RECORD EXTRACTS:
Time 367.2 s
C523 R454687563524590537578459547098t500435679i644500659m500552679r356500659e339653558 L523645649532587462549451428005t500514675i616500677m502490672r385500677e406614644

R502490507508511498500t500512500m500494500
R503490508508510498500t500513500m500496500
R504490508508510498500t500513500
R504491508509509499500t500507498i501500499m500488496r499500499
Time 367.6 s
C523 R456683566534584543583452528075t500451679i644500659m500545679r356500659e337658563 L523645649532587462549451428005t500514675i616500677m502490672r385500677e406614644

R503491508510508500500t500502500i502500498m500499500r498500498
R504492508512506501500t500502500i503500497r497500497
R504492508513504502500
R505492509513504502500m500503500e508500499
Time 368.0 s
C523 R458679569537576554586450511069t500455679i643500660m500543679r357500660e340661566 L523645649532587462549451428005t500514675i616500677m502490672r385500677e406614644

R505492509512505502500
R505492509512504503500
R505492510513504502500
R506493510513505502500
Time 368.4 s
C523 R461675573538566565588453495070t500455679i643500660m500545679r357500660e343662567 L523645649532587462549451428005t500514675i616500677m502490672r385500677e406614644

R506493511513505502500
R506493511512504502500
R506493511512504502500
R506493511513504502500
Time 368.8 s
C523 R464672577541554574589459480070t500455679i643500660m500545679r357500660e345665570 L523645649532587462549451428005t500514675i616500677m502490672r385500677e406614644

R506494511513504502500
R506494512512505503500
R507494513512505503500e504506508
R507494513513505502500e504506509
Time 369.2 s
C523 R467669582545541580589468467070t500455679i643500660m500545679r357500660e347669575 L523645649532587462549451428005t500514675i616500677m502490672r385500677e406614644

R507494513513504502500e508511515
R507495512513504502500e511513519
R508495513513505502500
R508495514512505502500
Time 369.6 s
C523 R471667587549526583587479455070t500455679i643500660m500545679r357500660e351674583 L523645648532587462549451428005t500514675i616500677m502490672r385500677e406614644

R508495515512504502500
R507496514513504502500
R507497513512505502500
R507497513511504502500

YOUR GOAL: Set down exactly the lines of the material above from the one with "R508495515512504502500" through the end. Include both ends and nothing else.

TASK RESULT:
R508495515512504502500
R507496514513504502500
R507497513512505502500
R507497513511504502500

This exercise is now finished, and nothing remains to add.